Такой была наша любовь - Мари Сюзини
Шрифт:
Интервал:
Закладка:
Я многое забыла из того, что было на моем пути — да это и понятно, — но имени Беллы забыть не могла… Какая бездна энергии таилась в этом хрупком существе! И все же ей не следовало поступать так… И сейчас еще мучительно вспоминать тот солнечный мартовский день… Как всегда, я тихонько напевала. Когда я работала, я обычно напевала. Вот тогда-то меня вдруг и насторожила тишина. Еще до того, как раздался звонок. Есть особая напряженная тишина, я чувствую ее безошибочно — она, словно сигнал тревоги, оборвала мою песенку, и стало слышно медленное, равномерное тикание часов. Я почувствовала, что меня обдало жаром, когда я услышала этот настойчивый, неумолимый звонок… Я открыла дверь. Она стояла прямо передо мной, бесцеремонно разглядывая меня, губы ее чуть-чуть приоткрылись от удивления — словно она случайно ошиблась этажом или увидела человека, который совершенно не соответствовал данному ей описанию. Я тут же опустила глаза, точно была в чем-то виновата перед ней, словно меня поймали с поличным. А она с почти грубой прямолинейностью, совершенно не свойственной английскому воспитанию, обратилась ко мне: «Are you or are you not Mrs. Labart?»[18] И я вдруг растерялась, не зная, что ответить, и стояла молча. Я не могла вспомнить ни одного английского слова, не могла произнести даже «Yes». Полный провал памяти. Я пропустила ее в дверь, вернее, она вошла сама в нашу маленькую квартирку, состоявшую из двух комнат и кухни, — мы с тобой, наверное, были обречены всю жизнь снимать маленькие двухкомнатные квартиры, помнишь наше жилище на улице Эшоде, в бывшем доме свиданий, который перестроили и стали сдавать квартиры студентам; дом был ветхий, к нам приходилось подниматься по крутой узкой лестнице, где каждая ступенька могла провалиться под ногами. Низкие потолки, узкие окошки, почти упиравшиеся в глухую стену на другой стороне крохотной улочки. Именно этого она и хотела — увидеть, где мы с тобой живем, застать меня врасплох.

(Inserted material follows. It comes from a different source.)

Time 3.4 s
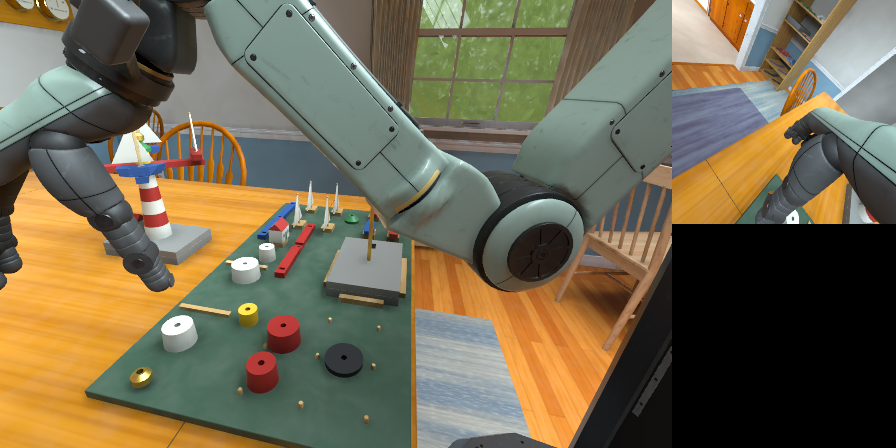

Мы оба закончили университет, и ты стал руководить издательством, а я целыми днями занималась «дымом», как я это называла, — вписывала в комиксах текст в «пузыри», или «фуметти». Комиксы предназначались для Италии, где они расходились лучше всего, и это приносило большой доход твоему издательству. Я едва успевала справляться с этой работой — комиксы буквально выхватывали из рук, как только они были готовы. Головы поднять невозможно: едва заканчивалась одна история, тут же приносили другую — приключения и страсти вперемешку. Ни передышки, ни отдыха. Я зарабатывала прилично, но к концу дня моя голова тоже становилась похожей на пузырь.

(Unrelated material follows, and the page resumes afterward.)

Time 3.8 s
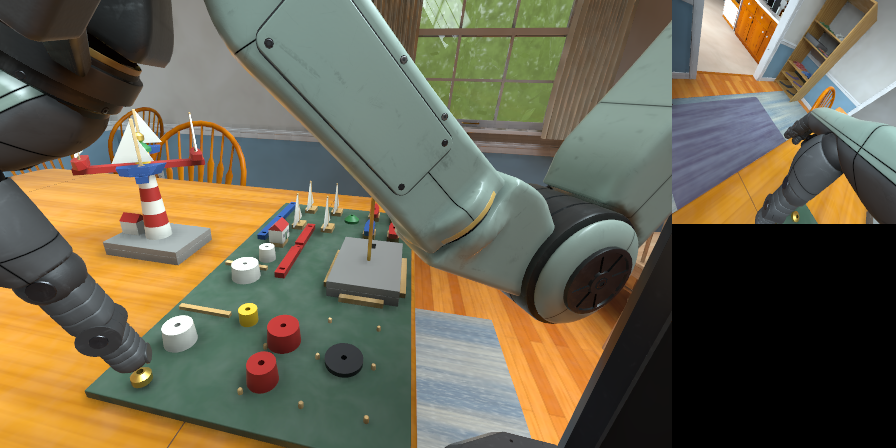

Итак, передо мной в модных облегающих брючках из настоящей шерстяной фланели, в свитере из кашемира (Made in England) стояла незнакомка по имени Белла. Колье из мелкого жемчуга перевито шелковым фуляром. Какая очаровательная, элегантная небрежность! И этот изящный жест, свойственный определенному классу… Непринужденная, свободная манера держаться. Слегка раскошенные глаза на круглом, гладком, точно галька, лице. Эти глаза не знали слез. А ведь она была примерно моего возраста. Прожитые годы заострили черты моего лица, оставили круги под глазами, проложили морщины. Разве от них избавишься после всего того, что пережито? А юность Беллы прошла без войны; в Швейцарии не было ни ограничений, ни карточек и было отменное швейцарское молоко. «What are you doing?»[19] Она склонилась над моим рабочим столом: «Oh pretty, funny»[20]. Почему она говорила со мной по-английски, ведь французский она знала так же хорошо, как и я? «Pretty, funny and so on»[21]. И она, опустившись на стул, перешла прямо к делу. «You see?»[22] Нет, я ничего не видела. Она встала. Прошлась, останавливаясь перед каждым предметом в комнате, с восторгом разглядывая каждую мелочь. А ведь у нас не было ничего ценного в доме — или почти ничего. Ни одной безделушки или статуэтки. Стол, кровать, два кресла да большой цветок — вот и все. Казалось, она хотела переставить здесь всю мебель, переделать все по-своему. Под тонкой кашемировой шерстью обозначились груди — topless[23], — два маленьких крепких яблочка, словно у скульптур в храме Бенареса. У нее была узкая талия и глаза без блеска, эту пронзительную синеву не замутят никакие страсти, не смягчат невзгоды или надежды. Глаза цвета кобальта — драгоценного металла. На ее безукоризненно гладком лице природе вздумалось разбросать редкие веснушки, и это ей очень шло. Я не могла оторвать глаз от ее лица, до того она была хороша.
Чопорно присев на самый краешек стула, словно подчеркивая, что визит будет непродолжительным, она, казалось, чего-то выжидала или чего-то опасалась — шагов на лестнице, какого-то внезапного вторжения; по всему было видно, что она чего-то ждет — ждет и боится. Но при этом не испытывает ни малейшего стеснения. И вот так же, без всякого стеснения, она заявила мне, что хочет, чтобы я знала, зачем она сюда пришла — она ждет ребенка. «So you see»[24]. Нет, я все еще не понимала. Она решила, вероятно, что я издеваюсь над ней, и начала уже сердиться. И тут я внезапно поняла, что это касается и меня… Тебя и меня… Я хотела что-то сказать, но не смогла выдавить ни звука.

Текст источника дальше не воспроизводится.